Rust-Belt Clinton morphs into trade demagogue

It is an inevitability,” Sen. Hillary Clinton, D-N.Y., told an audience in India in 2005. “There is no way to legislate against reality, and I think the outsourcing will continue.”

She was referring to a trend that existed then as it does now. U.S. companies hire foreign workers in developing countries to do low-skill jobs that Americans once did.

Not all foreign hiring is true “outsourcing.” In many cases, companies expand their operations overseas to sell there. But actual outsourcing occurs sometimes too. The American economy is not and never has been static, otherwise the makers of kerosene lamps and buggy whips would thrive today as they did 100 years ago.

Lower-skill jobs that can move but cannot be done by machines gravitate toward developing nations with cheaper, less-educated workforces. Governments cannot stop this without doing more harm than good.

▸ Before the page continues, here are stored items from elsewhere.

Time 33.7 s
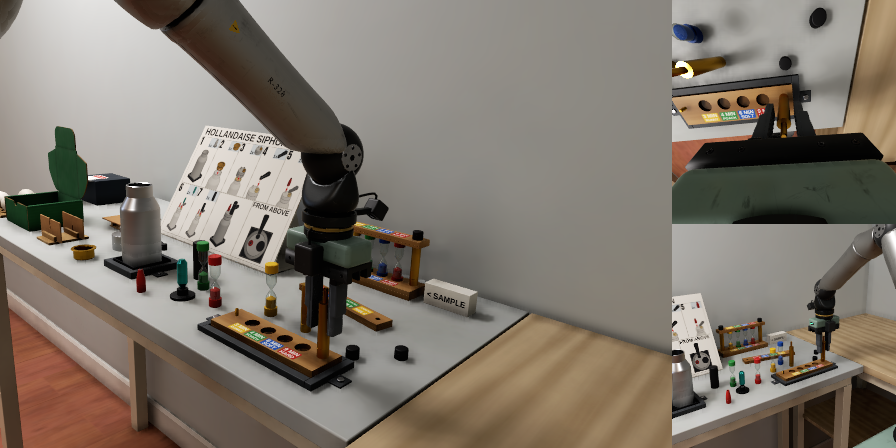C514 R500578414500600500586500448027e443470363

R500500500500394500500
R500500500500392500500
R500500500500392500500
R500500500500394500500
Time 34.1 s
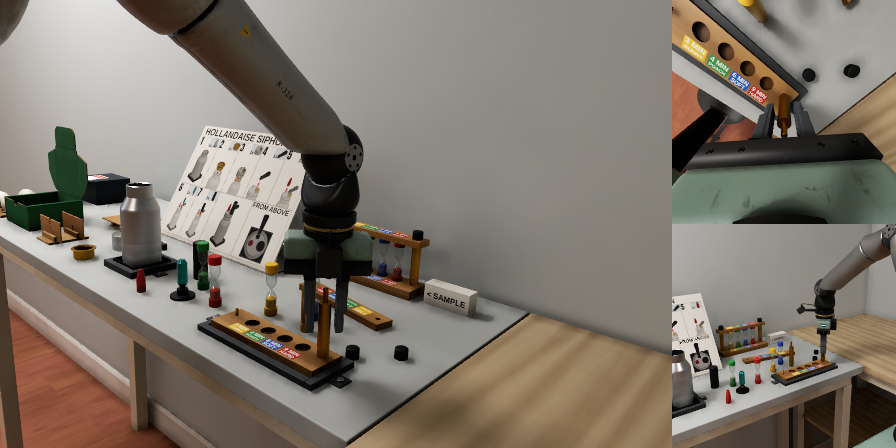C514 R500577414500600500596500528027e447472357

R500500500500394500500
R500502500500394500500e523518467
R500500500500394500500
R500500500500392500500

As jobs that require fewer skills find workers who have fewer skills, Americans enter the job market now with more formal education than in the past.

Change brings instability, but benefits too. Open trade has dramatically reduced the amount of time Americans must work in order to afford basic necessities. It has freed up huge markets into which Americans sell goods and services, resulting in more employment in other fields.

The excoriated North American Free Trade Agreement, which Clinton and her husband both once supported, has quintupled exports to Mexico. From that nation alone, this means there is an additional $200 billion of annual business making its way back into investment and hiring in America.

Free trade helps American manufactures more than it hurts it. Protection of the domestic steel industry has been very damaging for American car makers, who have to buy steel at higher prices as a result.

Clinton used to tell the truth about trade. She once understood, as her comment quoted above makes plain, that government cannot protect workers from international competition without imposing steeper prices on those whom it intends to help.

But today, candidate Clinton sings a different tune. Running for president, and at a point in the campaign which she wants to woo voter in the Midwestern Rust Belt primaries, she is deploying the same kind of trade demagoguery as Donald Trump and Bernie Sanders.

Just before the primary in Michigan, which she narrowly lost, she warned companies, “If you desert America, you’ll pay a price.” She has flip-flopped on the Trans-Pacific Partnership, which she advocated vociferously as secretary of state and referred to as one of her most important accomplishments.

When voters hear Clinton speak on this topic, they need to know that America’s second-least-trusted presidential candidate is peddling a fantasy that even she doesn’t really believe in.